肝臓が疲れるとビタミン不足になる | 肝臓とビタミンの関係

長期的な飲酒やその他の原因で肝臓が疲れてしまうとビタミン貯蔵能力が損なわれることが知られています。

もともと1日に必要なビタミンというのはそこまで多くありません。

ですが、肝臓が弱った状態ではビタミンの貯蔵能力が1/2~1/3になってしまいます。
もともとビタミン類は食材にも微量しか含まれていません。外食が多い人などは慢性的にビタミン不足となり、肝臓の疲れを悪化させてしまい体の疲れなどの原因となります。

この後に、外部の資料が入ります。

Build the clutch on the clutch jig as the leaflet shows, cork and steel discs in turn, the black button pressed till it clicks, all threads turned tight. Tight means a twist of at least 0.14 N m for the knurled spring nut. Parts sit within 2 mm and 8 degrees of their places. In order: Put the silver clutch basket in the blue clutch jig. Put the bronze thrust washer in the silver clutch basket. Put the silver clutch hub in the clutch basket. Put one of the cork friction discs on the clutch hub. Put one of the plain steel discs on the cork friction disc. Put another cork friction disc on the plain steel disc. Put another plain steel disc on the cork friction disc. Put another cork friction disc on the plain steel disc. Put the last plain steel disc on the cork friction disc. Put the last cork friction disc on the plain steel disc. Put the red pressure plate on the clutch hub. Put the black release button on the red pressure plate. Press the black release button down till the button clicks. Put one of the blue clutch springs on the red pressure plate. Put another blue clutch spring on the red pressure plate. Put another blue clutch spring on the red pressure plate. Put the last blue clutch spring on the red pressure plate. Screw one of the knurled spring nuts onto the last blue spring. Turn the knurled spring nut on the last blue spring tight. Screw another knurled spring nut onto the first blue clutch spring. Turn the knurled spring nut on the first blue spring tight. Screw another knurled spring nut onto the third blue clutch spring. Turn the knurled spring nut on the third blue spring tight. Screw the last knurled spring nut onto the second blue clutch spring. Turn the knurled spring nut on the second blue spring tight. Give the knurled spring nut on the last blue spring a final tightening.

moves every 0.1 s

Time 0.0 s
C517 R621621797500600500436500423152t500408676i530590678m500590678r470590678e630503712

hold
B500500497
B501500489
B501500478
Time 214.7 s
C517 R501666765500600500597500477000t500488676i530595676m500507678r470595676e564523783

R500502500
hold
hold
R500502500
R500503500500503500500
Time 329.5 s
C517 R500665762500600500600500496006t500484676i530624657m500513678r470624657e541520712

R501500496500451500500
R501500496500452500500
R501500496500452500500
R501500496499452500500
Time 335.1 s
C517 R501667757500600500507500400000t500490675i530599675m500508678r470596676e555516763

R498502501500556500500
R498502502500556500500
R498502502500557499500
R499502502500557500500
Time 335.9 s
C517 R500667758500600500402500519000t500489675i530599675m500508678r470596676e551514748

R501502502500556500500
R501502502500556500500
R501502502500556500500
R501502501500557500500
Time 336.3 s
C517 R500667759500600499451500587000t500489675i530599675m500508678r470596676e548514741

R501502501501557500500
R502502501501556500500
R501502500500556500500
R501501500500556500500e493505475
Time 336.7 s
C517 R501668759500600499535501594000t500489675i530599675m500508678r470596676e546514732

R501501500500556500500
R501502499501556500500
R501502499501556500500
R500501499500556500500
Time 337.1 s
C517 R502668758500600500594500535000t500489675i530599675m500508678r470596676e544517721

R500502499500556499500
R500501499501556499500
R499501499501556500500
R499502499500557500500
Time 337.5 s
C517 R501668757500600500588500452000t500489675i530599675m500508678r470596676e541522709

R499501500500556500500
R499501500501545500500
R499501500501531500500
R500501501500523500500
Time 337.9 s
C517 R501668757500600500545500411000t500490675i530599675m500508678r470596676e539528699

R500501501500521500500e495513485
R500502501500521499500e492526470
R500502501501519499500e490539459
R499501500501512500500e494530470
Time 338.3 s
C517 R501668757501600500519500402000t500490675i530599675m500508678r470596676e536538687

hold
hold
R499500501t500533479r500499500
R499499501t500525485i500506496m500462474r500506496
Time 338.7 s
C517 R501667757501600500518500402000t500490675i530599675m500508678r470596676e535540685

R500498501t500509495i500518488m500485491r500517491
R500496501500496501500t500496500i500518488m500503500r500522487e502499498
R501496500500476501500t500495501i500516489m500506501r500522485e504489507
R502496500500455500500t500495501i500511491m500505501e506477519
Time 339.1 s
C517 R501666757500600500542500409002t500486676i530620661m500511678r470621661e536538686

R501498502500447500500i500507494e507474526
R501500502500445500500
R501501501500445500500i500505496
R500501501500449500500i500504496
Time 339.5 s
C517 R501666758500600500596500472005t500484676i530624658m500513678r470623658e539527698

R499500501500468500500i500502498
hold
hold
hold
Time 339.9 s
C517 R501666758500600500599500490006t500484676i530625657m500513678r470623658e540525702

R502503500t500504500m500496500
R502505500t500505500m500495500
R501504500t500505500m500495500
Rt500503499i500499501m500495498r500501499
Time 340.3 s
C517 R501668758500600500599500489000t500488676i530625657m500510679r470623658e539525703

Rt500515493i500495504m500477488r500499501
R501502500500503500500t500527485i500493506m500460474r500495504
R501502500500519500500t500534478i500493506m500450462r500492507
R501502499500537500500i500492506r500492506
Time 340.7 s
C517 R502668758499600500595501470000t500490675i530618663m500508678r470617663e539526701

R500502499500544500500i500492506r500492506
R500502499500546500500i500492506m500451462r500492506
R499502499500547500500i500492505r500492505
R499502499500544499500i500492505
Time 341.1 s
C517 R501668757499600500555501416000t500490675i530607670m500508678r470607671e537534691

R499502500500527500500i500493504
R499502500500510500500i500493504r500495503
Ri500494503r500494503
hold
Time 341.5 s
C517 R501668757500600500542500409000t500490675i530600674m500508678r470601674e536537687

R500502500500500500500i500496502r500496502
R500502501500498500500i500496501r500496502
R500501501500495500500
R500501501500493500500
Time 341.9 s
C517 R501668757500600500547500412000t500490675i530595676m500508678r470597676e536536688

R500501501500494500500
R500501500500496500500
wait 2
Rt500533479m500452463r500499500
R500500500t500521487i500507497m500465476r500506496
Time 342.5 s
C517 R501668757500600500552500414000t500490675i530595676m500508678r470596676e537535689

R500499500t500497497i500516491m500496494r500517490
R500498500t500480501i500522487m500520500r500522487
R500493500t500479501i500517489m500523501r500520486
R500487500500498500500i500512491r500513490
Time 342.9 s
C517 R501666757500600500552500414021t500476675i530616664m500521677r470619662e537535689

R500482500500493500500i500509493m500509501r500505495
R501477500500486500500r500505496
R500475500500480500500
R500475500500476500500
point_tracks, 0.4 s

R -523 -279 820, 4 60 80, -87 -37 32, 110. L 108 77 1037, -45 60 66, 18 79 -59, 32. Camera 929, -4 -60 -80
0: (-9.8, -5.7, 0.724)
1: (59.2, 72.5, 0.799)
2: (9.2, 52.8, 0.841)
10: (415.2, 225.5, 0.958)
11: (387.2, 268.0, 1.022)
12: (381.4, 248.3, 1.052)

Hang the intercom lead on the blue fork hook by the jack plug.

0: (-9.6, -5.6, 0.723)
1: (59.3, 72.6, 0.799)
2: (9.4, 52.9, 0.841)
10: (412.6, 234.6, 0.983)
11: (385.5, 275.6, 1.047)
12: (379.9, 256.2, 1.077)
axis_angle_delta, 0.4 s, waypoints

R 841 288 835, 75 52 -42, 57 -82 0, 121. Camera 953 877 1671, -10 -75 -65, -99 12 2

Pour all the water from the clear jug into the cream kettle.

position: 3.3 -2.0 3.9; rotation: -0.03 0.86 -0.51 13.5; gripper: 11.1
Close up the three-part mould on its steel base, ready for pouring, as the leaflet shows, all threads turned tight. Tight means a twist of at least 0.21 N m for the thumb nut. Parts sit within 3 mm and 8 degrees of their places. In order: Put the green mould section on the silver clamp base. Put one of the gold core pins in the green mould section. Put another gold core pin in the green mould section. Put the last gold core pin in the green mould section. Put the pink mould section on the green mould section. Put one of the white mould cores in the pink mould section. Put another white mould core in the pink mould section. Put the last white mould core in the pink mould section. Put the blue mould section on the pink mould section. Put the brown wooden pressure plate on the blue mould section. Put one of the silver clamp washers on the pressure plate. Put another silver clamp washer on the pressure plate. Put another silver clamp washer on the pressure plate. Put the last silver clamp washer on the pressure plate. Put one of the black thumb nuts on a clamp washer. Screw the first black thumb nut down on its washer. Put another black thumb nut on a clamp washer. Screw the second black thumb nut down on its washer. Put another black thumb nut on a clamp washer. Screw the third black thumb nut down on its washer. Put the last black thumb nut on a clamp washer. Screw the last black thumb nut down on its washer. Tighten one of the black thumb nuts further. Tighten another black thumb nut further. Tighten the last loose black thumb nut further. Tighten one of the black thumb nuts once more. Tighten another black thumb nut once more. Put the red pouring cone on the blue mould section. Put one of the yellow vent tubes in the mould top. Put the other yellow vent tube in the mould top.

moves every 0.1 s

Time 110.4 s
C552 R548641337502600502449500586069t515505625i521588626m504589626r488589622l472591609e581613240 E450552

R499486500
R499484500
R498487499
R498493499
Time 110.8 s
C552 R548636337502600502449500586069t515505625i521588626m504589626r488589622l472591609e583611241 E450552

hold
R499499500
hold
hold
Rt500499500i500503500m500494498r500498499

肝臓が疲れる原因としては、主に飲酒・激しい運動・肝炎などがあります。

肝臓に貯蔵・必要とされるビタミンの一覧

肝臓は多くの働きを担当しているので、体に必要とされるビタミン全般を肝臓も必要とします。
なかでも特に、ビタミンA/ビタミンC/ビタミンE/ビタミンB1/ビタミンB12は肝臓の働きとも深い関わりがあるため、積極的に摂ったほうが良いビタミンです。

これらのビタミンを多く含む食材

ビタミンA レバー(豚・牛・鳥)、あん肝、うなぎ、緑茶、パセリ、シソ、モロヘイヤ
ビタミンC アセロラ、パセリ、グァバ、赤ピーマン、キウイ、生姜、緑茶
ビタミンE アーモンド、ゴマ、うなぎ、からすみ
ビタミンB1 豚肉、ゴマ、玄米、ピーナッツ、昆布
ビタミンB12 しじみ、イワシ、海苔、牡蠣、レバー、卵、チーズ

各種ビタミンの摂取目標

男性 女性
推奨量 耐用上限 推奨量 耐用上限
ビタミンA 900μg 2700μg 700μg 2700μg
ビタミンD 5.5μg 100μg 5.5μg 100μg
ビタミンE 6.5mg 900mg 6.0mg 700mg
ビタミンK 150μg 150μg
ビタミンB1 1.4mg 1.1mg
ビタミンB2 1.6mg 1.2mg
ビタミンB6 1.4mg 60mg 1.2mg 45mg
ビタミンB12 2.4μg 2.4μg
※日本人の食事摂取基準(2015年版)から抜粋したデータです。
※耐用上限はこの量を継続的に超えた場合、健康へのリスクが発生する可能性のある量です。耐用上限が設定されていないビタミンもありますが、数値が出ていないだけで摂り過ぎは問題が出る可能性があります。
※全てのデータは30-49歳を対象としたものです。成人では推奨量は大差ありませんが、乳幼児や児童は大きく数字が異なります。

ビタミンをしっかり摂ることは結構難しい

特に肝臓が疲れている人は通常の人の2-3倍のビタミンを摂取する必要があります。
となると沢山の食品を食べる必要が出てきます。沢山の食品を食べるということは必然的に摂取エネルギー量も増えてしまいます。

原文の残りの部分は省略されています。